And to add insult to injury they want me to make lasagna? Do they not know I am married to a 100% pure blooded Sicilian who will eat no other Italian food besides his mamma's? Did I do something to piss off the Daring Bakers?

Well, being the stubborn me that I am, I did not let these obstacles deter me from my challenge. I expected to either throw it away cuz it would totally suck, or end up eating it myself for a whole week until it was all gone.






The March 2009 challenge was hosted by Mary of Beans and Caviar, Melinda of Melbourne Larder and Enza of Io Da Grande. They have chosen Lasagne of Emilia-Romagna from The Splendid Table by Lynne Rossetto Kasper as the challenge. If you want the recipes, click on the hosts' sites above.

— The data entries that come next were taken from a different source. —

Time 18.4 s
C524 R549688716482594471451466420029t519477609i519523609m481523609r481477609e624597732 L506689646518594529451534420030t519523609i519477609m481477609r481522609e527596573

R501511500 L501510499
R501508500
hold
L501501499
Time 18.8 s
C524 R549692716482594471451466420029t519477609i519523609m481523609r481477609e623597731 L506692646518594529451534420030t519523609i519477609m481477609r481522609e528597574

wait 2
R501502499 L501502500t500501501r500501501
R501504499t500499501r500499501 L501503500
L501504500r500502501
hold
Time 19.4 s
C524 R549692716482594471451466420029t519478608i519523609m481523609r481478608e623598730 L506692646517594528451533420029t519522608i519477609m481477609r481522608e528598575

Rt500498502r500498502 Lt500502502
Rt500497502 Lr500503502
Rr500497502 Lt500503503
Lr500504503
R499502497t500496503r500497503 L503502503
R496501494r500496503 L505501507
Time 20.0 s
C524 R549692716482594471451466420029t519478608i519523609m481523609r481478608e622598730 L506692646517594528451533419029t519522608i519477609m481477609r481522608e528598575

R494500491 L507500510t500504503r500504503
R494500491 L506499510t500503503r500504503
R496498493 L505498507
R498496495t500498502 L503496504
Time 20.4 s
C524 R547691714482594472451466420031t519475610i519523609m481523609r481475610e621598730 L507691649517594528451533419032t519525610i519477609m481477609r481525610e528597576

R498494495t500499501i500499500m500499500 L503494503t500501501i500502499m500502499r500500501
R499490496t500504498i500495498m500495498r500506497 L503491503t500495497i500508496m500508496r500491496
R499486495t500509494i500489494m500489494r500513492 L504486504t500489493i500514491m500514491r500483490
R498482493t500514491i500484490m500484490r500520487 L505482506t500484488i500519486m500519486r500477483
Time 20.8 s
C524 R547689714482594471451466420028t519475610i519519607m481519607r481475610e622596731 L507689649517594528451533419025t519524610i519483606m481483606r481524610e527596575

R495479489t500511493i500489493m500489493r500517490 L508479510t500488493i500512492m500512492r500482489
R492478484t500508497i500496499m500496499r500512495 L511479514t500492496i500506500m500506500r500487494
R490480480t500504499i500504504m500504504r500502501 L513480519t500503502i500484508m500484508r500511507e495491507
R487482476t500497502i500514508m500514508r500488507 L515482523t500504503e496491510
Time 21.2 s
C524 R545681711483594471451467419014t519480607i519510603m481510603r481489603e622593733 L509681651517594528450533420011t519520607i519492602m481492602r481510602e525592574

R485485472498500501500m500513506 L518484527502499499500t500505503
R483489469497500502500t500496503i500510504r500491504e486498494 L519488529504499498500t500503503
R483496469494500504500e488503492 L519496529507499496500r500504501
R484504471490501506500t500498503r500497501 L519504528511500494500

For this challenge we had to make our own homemade spinach pasta, and use a recipe for bechamel sauce and a meat ragu. Alrighty then! The only thing I have used my pasta machine for is fondant and gumpaste. But make the pasta I did. I totally screwed up the recipe and had to add about 3 more eggs to make it kneadable and non brick-like. I knew this was gunna be bad from the get go.




I made mine as rolls, rather than the traditional layered casserole because, well, that's how I roll. HAHA. I crack myself up sometimes.



J saw the green pasta and asked what the heck was that? I told him I was making lasagna (which he does like) and that it was broccoli pasta and he would love it. I told him it was broccoli because he loves broccoli and if he knew it was spinach he might not even try it.


Well, later that evening as the lasagna is baking he comes into my office and says,

J: Mom, that stuff has spinach in it?

Me: Getting nervous and pretending I did not lie earlier: Yeah, it does.
J: You said it was broccoli. I saw a package in the garbage can that said spinach.
Me: (Busted!) I did? Oh, I just said the wrong thing. It tastes just like broccoli. You won't even taste it in the lasagna. Trust me, you will like it.
J: Yeah, whatever.



OK, so I know for sure he's gunna hate it.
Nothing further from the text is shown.